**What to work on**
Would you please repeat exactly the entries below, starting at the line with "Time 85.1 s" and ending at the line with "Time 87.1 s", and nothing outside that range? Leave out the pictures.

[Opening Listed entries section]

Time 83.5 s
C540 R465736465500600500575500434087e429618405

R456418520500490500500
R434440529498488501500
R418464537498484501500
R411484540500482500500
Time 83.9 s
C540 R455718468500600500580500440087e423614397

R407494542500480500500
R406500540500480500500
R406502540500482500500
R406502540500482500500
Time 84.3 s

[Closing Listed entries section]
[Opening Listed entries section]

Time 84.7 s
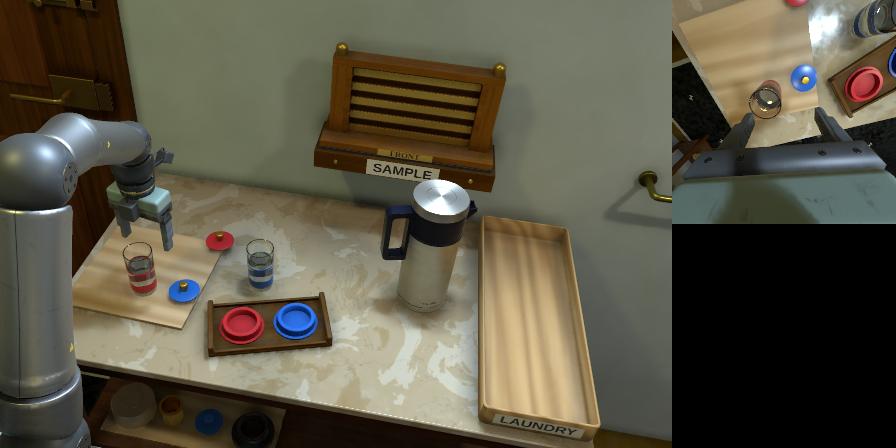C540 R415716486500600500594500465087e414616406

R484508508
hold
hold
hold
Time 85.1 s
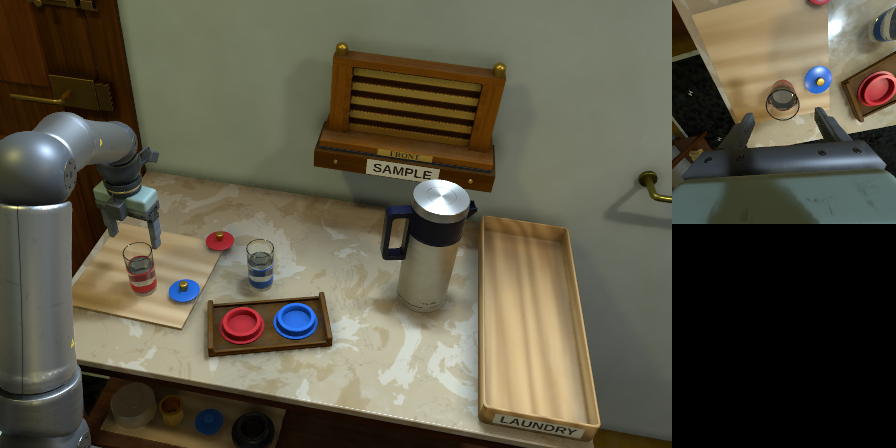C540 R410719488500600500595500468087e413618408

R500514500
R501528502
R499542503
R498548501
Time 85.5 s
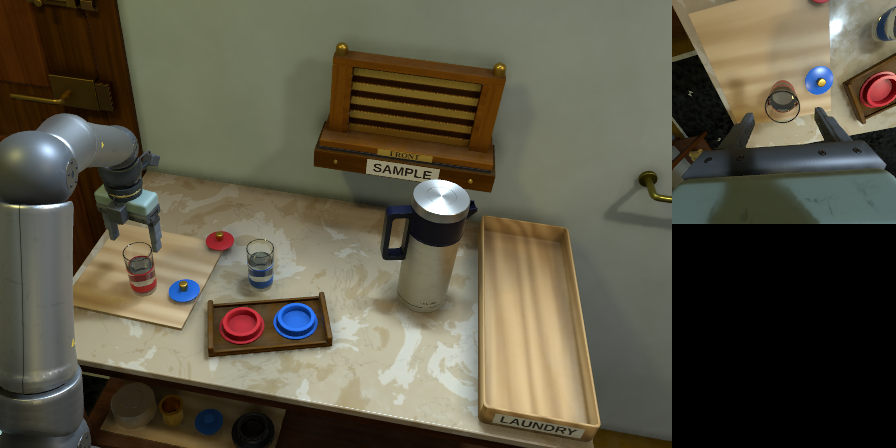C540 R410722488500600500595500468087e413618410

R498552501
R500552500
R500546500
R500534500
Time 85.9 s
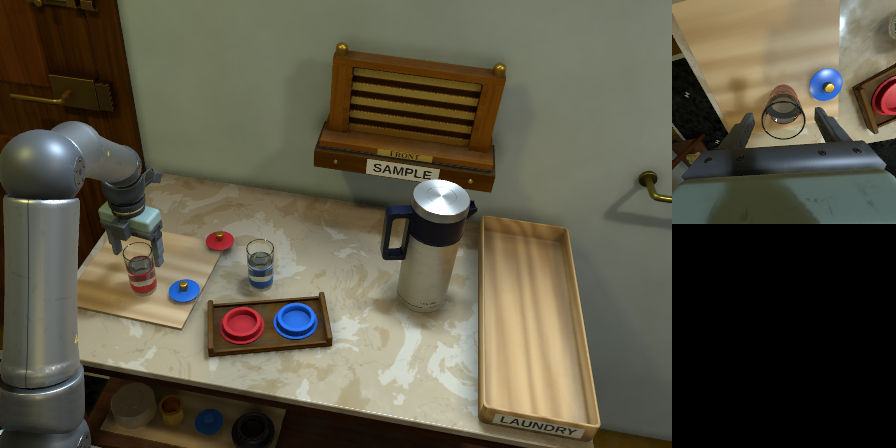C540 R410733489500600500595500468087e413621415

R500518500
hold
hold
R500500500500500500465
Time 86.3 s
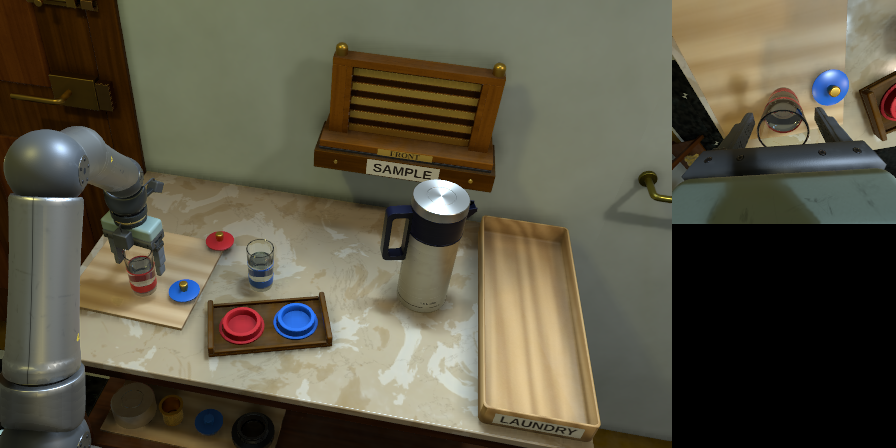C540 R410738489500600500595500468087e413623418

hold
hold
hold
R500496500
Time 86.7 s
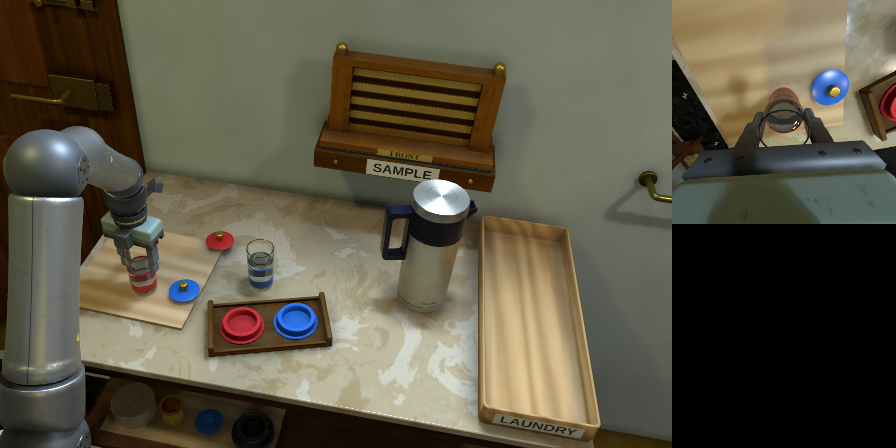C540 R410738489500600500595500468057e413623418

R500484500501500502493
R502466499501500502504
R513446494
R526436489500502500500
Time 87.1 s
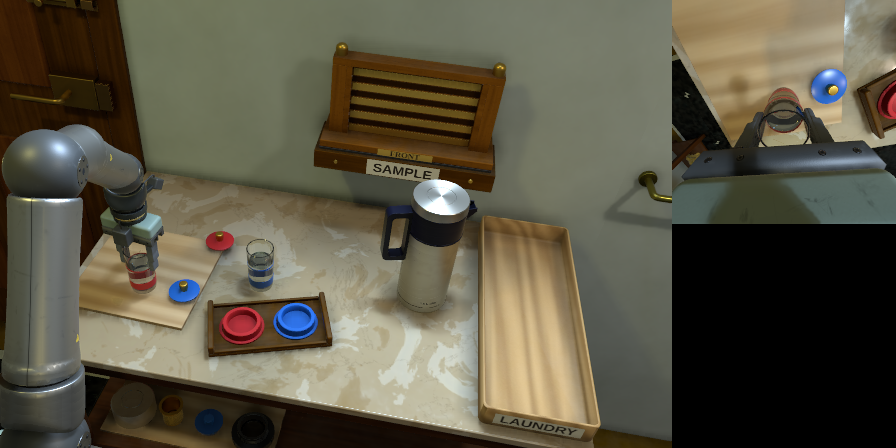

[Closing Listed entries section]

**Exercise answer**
Time 85.1 s
C540 R410719488500600500595500468087e413618408

R500514500
R501528502
R499542503
R498548501
Time 85.5 s
C540 R410722488500600500595500468087e413618410

R498552501
R500552500
R500546500
R500534500
Time 85.9 s
C540 R410733489500600500595500468087e413621415

R500518500
hold
hold
R500500500500500500465
Time 86.3 s
C540 R410738489500600500595500468087e413623418

hold
hold
hold
R500496500
Time 86.7 s
C540 R410738489500600500595500468057e413623418

R500484500501500502493
R502466499501500502504
R513446494
R526436489500502500500
Time 87.1 s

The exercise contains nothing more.